Flame-Ionization Detector (FID)

Due to its high sensitivity to most organic compounds, the flame-ionization detector is a powerful tool for measuring hydrocarbon impurities in gases as well as providing a linear response over a wide range of analysis. Organic  compounds from the sample stream or separation column are injected into the detector housing where they are mixed with hydrogen and air before entering the detector jet where the mixture is burned. 

During this process, organic compounds are broken down into carbon fragments and acquire a positive charge (i.e., become ionized) at the surface of the anode. Carbon fragments are detected by the collector and the signal is then amplified and sent to the data processing system.

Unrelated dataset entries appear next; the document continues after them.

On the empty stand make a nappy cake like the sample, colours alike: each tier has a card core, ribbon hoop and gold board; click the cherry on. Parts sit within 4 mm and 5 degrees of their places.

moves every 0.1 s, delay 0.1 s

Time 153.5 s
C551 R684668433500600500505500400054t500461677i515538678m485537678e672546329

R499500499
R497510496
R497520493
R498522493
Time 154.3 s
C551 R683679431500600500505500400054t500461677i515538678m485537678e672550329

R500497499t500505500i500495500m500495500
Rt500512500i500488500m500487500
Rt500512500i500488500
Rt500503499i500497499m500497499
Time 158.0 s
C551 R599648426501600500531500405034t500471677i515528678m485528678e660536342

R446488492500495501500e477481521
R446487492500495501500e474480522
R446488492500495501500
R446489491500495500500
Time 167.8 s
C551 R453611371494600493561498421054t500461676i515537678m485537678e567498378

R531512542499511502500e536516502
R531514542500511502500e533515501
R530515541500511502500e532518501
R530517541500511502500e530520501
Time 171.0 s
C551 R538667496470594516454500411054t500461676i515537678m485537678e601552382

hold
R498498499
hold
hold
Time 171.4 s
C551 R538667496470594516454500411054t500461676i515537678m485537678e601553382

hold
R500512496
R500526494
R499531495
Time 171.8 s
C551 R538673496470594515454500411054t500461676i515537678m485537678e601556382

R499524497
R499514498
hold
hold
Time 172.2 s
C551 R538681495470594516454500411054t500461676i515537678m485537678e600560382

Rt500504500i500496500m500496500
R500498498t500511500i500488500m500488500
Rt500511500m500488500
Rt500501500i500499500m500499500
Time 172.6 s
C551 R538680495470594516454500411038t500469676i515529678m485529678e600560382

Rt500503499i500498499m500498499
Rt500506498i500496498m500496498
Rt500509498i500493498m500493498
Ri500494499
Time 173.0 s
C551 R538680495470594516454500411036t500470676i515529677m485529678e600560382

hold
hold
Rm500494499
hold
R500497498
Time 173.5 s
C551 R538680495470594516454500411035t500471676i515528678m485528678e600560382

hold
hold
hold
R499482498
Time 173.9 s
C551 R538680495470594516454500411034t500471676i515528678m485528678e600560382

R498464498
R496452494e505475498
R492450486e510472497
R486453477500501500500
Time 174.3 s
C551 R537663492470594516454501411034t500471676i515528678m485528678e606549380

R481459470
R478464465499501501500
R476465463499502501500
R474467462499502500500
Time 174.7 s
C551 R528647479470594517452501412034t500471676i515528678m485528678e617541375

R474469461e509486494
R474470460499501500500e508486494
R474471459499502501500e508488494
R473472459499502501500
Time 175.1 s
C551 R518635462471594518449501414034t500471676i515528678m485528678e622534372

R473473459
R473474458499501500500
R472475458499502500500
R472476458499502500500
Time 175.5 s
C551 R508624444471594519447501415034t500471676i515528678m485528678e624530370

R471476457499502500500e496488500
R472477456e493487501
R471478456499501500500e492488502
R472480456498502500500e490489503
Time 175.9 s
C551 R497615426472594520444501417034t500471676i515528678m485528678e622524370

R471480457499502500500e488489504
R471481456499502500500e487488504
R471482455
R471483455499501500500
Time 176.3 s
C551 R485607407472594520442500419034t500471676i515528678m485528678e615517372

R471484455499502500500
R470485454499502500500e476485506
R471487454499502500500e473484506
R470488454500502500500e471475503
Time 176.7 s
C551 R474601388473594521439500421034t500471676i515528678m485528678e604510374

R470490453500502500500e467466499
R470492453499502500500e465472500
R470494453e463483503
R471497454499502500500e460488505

Thermal Conductivity Detector (TCD)

The thermal conductivity detector measures levels of a gas by its ability to conduct heat. The cell block is heated to a fixed temperature that consists of four filaments arranged in a Wheatstone Bridge configuration. Two filaments are exposed to a reference gas (sealed or flowing) of a known thermal conductivity while the other two see the sample gas being measured. A reference voltage is also applied across the bridge.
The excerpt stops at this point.